On the other hand, there is some evidence from other studies that bolster the current results, Angiolillo and Pineda say, pointing to a small study hinting at greater risks of all-cause mortality and stroke at 1 year with a NOAC versus warfarin and the prematurely halted GALILEO trial, which—though it excluded A-fib patients—showed worse outcomes with rivaroxaban versus antiplatelet therapy after TAVR.
“Collectively, with the findings from this investigation, these observations must be seriously considered,” they say, noting, as Mehilli did, that ongoing trials will help clarify the ideal antithrombotic regimen after TAVR for patients with A-fib.
“Despite the supportive data associated with the use of NOACs in patients with atrial fibrillation, including among those undergoing other interventional procedures such as coronary stenting, to date there is [a] lack of evidence that these should be preferred over a VKA after TAVR,” the editorialists conclude. “Until then, NOACs should be used with caution and the choice of antithrombotic therapy should be individualized, taking into account patients’ bleeding and thrombotic risk profile.”
Jochheim D, Barbanti M, Capretti G, et al. Oral anticoagulant type and outcomes after transcatheter aortic valve replacement. J Am Coll Cardiol Intv. 2019;Epub ahead of print.
Angiolillo DJ, Pineda AM. Oral anticoagulation after TAVR in patients with atrial fibrillation: the certainty of uncertainty. J Am Coll Cardiol Intv. 2019;Epub ahead of print.
- The registry was partially funded by the Munich Heart Alliance partner site of DZHK.
- Mehilli reports receiving lecture fees from Abbott Vascular, Boston Scientific, Biotronik, Edwards Lifesciences, BMS, and Terumo and institutional research grants from Edwards Lifesciences, Boston Scientific, and Abbott Vascular.
- Jochheim reports no relevant conflicts of interest.

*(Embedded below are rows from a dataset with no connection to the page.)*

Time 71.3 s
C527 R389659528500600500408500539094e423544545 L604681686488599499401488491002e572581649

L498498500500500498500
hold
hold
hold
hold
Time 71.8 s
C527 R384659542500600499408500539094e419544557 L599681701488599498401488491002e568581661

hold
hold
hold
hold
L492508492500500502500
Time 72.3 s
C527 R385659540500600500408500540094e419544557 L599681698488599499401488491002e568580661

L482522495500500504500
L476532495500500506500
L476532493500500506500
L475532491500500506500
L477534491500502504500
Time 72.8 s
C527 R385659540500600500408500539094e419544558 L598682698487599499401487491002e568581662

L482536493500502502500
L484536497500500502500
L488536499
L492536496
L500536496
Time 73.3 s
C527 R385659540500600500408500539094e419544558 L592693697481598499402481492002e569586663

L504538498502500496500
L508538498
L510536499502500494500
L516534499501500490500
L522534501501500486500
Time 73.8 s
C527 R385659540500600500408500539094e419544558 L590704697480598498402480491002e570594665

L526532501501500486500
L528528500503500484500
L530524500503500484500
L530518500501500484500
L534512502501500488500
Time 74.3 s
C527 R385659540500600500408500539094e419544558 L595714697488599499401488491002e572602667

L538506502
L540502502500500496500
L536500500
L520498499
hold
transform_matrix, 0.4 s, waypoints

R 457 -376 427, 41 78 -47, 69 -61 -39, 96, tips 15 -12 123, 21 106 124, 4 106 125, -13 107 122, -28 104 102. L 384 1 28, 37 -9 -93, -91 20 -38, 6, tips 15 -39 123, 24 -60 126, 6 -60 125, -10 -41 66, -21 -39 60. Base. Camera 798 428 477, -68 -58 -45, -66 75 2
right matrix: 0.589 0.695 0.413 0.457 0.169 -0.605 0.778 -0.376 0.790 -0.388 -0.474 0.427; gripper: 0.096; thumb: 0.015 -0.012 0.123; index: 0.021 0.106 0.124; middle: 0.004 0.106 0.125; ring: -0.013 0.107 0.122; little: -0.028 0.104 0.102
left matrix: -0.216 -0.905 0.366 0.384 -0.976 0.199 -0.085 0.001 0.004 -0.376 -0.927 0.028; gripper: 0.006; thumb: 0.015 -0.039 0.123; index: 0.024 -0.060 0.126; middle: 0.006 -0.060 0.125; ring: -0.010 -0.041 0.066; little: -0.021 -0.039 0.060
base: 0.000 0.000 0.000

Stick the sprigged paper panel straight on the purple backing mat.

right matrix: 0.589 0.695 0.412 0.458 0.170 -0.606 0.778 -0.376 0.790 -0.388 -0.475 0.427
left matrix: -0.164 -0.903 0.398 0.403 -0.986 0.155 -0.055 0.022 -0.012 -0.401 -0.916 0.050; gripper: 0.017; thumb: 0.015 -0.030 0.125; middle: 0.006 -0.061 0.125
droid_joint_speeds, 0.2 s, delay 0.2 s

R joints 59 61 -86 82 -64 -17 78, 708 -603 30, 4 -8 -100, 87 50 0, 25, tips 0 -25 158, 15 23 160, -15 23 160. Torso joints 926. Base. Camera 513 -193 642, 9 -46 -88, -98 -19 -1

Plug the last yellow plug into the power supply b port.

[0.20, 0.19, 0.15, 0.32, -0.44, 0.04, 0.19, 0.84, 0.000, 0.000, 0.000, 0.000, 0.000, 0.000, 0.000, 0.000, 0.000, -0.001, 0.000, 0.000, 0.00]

- Angiolillo reports having received consulting fees or honoraria from Amgen, Aralez, AstraZeneca, Bayer, Biosensors, Boehringer Ingelheim, Bristol-Myers Squibb, Chiesi, Daiichi Sankyo, Eli Lilly, Haemonetics, Janssen, Merck, PhaseBio, PLx Pharma, Pfizer, Sanofi, and The Medicines Company and having received payments for participation in review activities from CeloNova and St. Jude Medical. He also reports that his institution has received research grants from Amgen, AstraZeneca, Bayer, Biosensors, CeloNova, CSL Behring, Daiichi Sankyo, Eisai, Eli Lilly, Gilead, Idorsia, Janssen, Matsutani Chemical Industry Co., Merck, Novartis, Osprey Medical, and Renal Guard Solutions.
- Pineda reports having received consulting fees from Pfizer and TZ Medical.